Hindu Editorial Analysis : 5-December-2023

The recent approval of the Terms of Reference for the Sixteenth Finance Commission by the Union Cabinet, chaired by the Prime Minister, marks a crucial step in India’s fiscal governance. Understanding the significance of the Finance Commission, its historical context under Article 280, and the subsequent amendments is vital for comprehending its role in shaping fiscal federalism in the country.

Finance Commission: Anchoring Fiscal Federalism
  • Establishment Under Article 280: The Finance Commission, a constitutional body, operates under Article 280 to recommend the distribution of tax revenue among the Union and states. Its formation, every five years, comprises a Chairman and four members, with Parliament determining their qualifications and procedures.
  • Amendment in 1992: In 1992, an amendment broadened the Commission’s duties to include recommendations on increasing funds for Panchayats and Municipalities, aligning with state Finance Commission suggestions.
Fiscal Federalism: The Crucial Context
  • Definition: Fiscal federalism concerns the division of financial powers and functions between different levels of the federal government. It encompasses tax imposition, division, and joint collection, ensuring fairness through constitutional authorities like the Finance Commission.
  • Significance: Fiscal federalism holds significance in determining expenditure responsibilities, financing public goods, and adopting strategies to regulate spending and borrowing at each government level.
Challenges and Limitations of Finance Commission
  • Resource-Demand Imbalance: Limited resources versus unlimited demands pose a significant challenge to Finance Commissions.
  • Political Power Shifts: The Commission faces difficulties when its term coincides with fundamental shifts in fiscal relationships, as seen with the challenges posed by the introduction of GST during the 15th Finance Commission.
  • Intersecting Domains: The Finance Commission and the GST Council’s intersecting domains create complexities, impacting state and central tax revenues.
  • Centralization Demands: Recent calls for greater centralization of expenditure assignment pose a challenge to India’s quasi-federal system.
  • Third Tier of Government: Empowering local governments and Panchayati Raj institutions remains a challenge, requiring capacity building and substantial fund flows.
  • Capacity Building: Strengthening the capacity of PRIs and ULBs is essential for effective decentralization, requiring reforms and resource allocation.
Why In News

The Union Cabinet, chaired by the Prime Minister, has recently approved the Terms of Reference for the Sixteenth Finance Commission, reinforcing the government’s commitment to fostering equitable fiscal policies and ensuring the effective allocation of resources for balanced economic growth.

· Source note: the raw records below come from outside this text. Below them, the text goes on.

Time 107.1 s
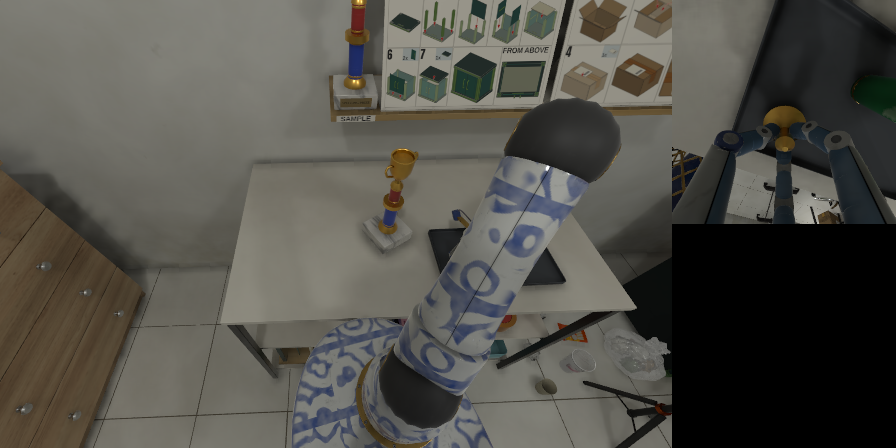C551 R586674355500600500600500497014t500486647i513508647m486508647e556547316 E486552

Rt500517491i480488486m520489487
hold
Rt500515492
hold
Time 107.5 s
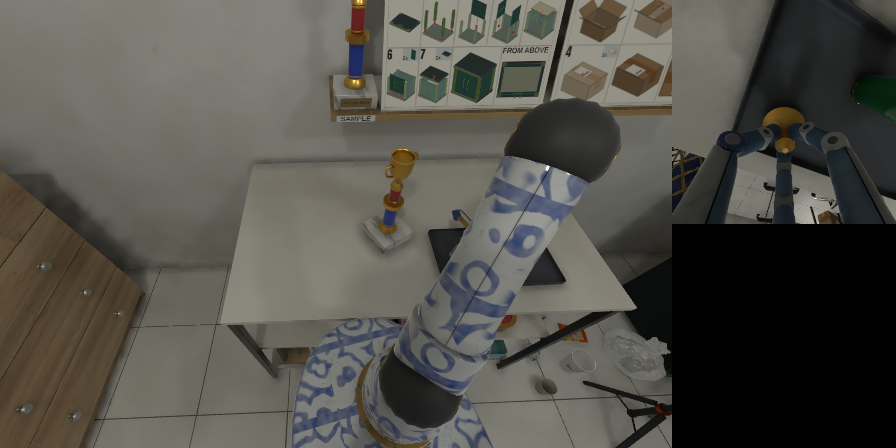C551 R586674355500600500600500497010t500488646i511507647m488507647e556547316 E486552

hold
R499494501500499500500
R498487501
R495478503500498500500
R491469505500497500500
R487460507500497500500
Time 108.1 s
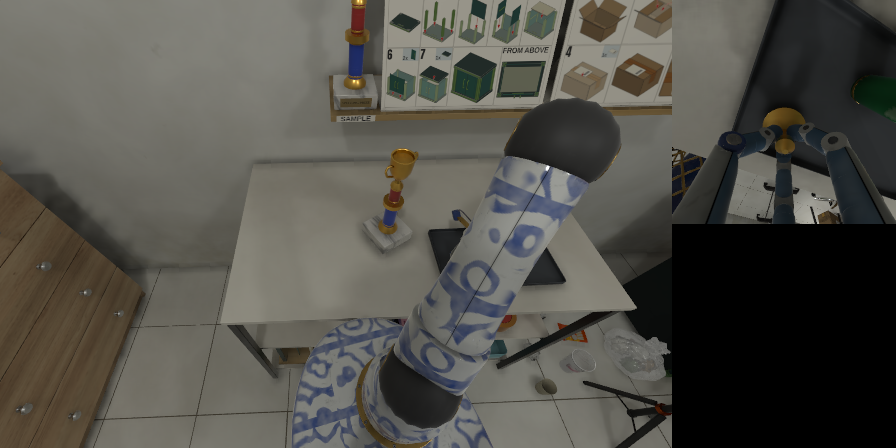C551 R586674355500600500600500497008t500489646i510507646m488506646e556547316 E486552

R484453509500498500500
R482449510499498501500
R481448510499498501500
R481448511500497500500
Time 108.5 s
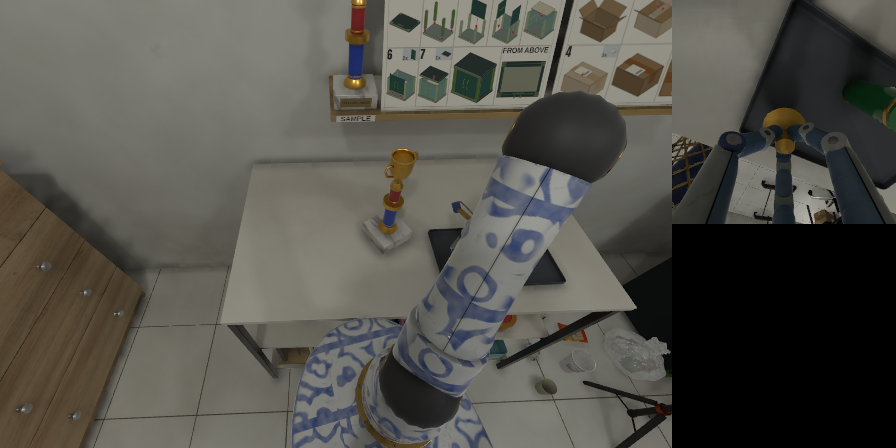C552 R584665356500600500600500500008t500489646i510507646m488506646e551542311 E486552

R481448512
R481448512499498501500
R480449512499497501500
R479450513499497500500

MCQs about Sixteenth Finance Commission

  1. What is the primary responsibility of the Finance Commission in India?
    A. Proposing constitutional amendments
    B. Recommending the distribution of tax revenue
    C. Enforcing fiscal policies
    D. Overseeing state legislatures
    Correct Answer: B. Recommending the distribution of tax revenue
    Explanation: The Finance Commission operates under Article 280 to recommend the distribution of tax revenue between the Union and states.
  2. What is the central focus of Fiscal Federalism in India?
    A. Environmental regulations
    B. Division of financial powers and functions
    C. Social welfare programs
    D. Foreign relations
    Correct Answer: B. Division of financial powers and functions
    Explanation: Fiscal federalism deals with the division of financial powers and functions among different levels of the federal government.
  3. What is a major challenge faced by Finance Commissions in India?
    A. Excessive resources
    B. Political power consolidation
    C. Limited resources versus unlimited demands
    D. Uniform taxation
    Correct Answer: C. Limited resources versus unlimited demands
    Explanation: Limited resources versus unlimited demands pose a significant challenge to Finance Commissions.
  4. Why is capacity building crucial for the third tier of government in India?
    A. To centralize power
    B. To strengthen the Finance Commission’s authority
    C. To enhance the capacity of PRIs and ULBs
    D. To reduce the influence of state legislatures
    Correct Answer: C. To enhance the capacity of PRIs and ULBs
    Explanation: Capacity building is essential to strengthen the capacity of Panchayati Raj Institutions (PRIs) and Urban Local Bodies (ULBs) for effective decentralization.